We like to think of Web Analytics as a brave new world. I often see “web analytics is in its infancy” used as a means to brush away worries about measurement gaps and adoption. We seem to rest our assumptions on a main base assumption that while users may not behave as we expect, they will still behave in a fairly uniform way within that frame of the unexpected. With websites becoming more community-based and interactive, pandering to the wants and perceived needs of the visitor/customer, do insights lose focus as visits become more personalised?
Visitors are no longer plodding through websites, quietly adding to cart, leaving a site when clicking on an exit link (that old chestnut) – they’re free running all over the web creating more of a collective experience. Why open a door and step through when you can leap over a wall? Semantic arguments over art and science aside, there is a need for greater context in the way understanding is applied to outcomes measured.
Are arguments over the definition of a “bounce” not a touch moot when a “bounce” can be interpreted completely differently on a blog and a shopping site? Surely a compound metric is required here, not a measurement of how many people viewed one page on a site. Contextual metrics would imply that the same measure has a different meaning depending on the type of site involved. Shouldn’t the argument be moved to a different level?
These are simply my own observations, but over the last year I have noticed more and more instances of people acting like people on the internet, instead of the sheep we’ve all come to love and predict. Give a man a fish and he’ll eat for a day, teach him to fish and you lose all sense of control! Have insights derived from web analytics brought about a revolution in autonomy which has added to the complexity of web analytics itself? Accursed free will!
We need to remember that web analytics is not simply the act of measurement or the act of interpretation; it is an organism that we need to nurture if it is to survive. As we come to the end of 2009, here is a list of sins to which I must confess. I and my kind are surely kicking at the supporting wall of web analytics and must be reigned in!
- Tabbed Browsing: Oh, thou loathsome though entrancing Siren, how you have transformed the way in which I trawl the internet! I confess I have left umpteen windows open, broken sessions with abandon, comparison-shopped across several shopping sites at once (filling multiple carts, then abandoning all for no discernable reason), left useful pages open for the entire day, given the impression I had great interest in an article when really I had just forgotten to close it… I could not be said to have a cogent behavioural pattern in any of these sites – I auto-pilot my way through them and across them.

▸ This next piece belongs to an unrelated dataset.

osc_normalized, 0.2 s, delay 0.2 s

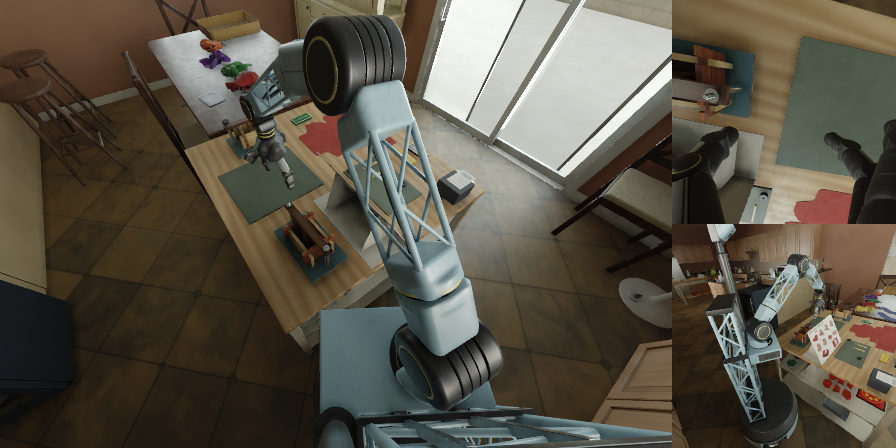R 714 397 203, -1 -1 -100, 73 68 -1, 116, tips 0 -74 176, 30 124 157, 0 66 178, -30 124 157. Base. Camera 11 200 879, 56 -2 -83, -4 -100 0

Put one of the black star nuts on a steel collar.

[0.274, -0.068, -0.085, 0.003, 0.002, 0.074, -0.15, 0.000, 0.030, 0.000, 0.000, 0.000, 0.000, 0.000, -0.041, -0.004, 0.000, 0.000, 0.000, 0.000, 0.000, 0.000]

A year ago, I behaved completely differently, with far more order to my browsing, simply because I didn’t like to have more than one browser window open. - Search Engines are “the internet”: I remember (to my chagrin) laughing and making cruel jibes at someone who thought of a search engine as the homepage of all web content. I mocked them with my compulsively organised bookmarks as they used a search phrase to call up their favourite news site every single day to check the headlines. But now, I find myself often doing the very same thing! It’s the same number of steps to open a bookmark and query a search engine (especially if you have compulsively organised bookmarks) if you know what you’re looking for, and there are sites I have never bothered to save but visit every day. I find it quicker than typing in the URL (which I may never bother to learn), and faster than opening my bookmarks.
- Search is the only form of navigation: I have abandoned sites on the homepage because there was no search bar available and will confess to have done this without even attempting to use the (possibly wonderful) navigation system available. I’m part of the instant gratification generation I’m afraid – I don’t want to navigate through Books / Science / Freaky Monkeys, when I could save time by typing “Freaky Monkeys” and clicking search. Anecdotally, it seems that people want websites to behave like search engines (because everyone loves search engines, right?). They just want search engines with pretty pictures.
- Security is not my problem: I’m a fan of privacy. I’ve used dummy email addresses to sign up for newsletters just in case a website’s promise to “never knowingly share” my data proves to be mere lip-service. I will go to that kind of trouble myself, but so help me, if a website tries to force me to get involved in the security process I back off, snarling menacingly. Just go ahead and try to get me to complete a form where a “strong” password is obliged. Goodbye. Better luck next time.
But if you let me use “password” as my password and the account is compromised – it’s your fault. It’s only natural.
So, as we look towards 2010, reflect upon your own sins. How have you contributed to the Ovine Revolution this year? How do we measure that which is increasingly varied? How do we interpret that which is increasingly multifaceted?
Don’t we need to stop seeing web analytics as a baby and start seeing it as a quickly growing toddler that can make us all proud if we take a little more care in our parenting?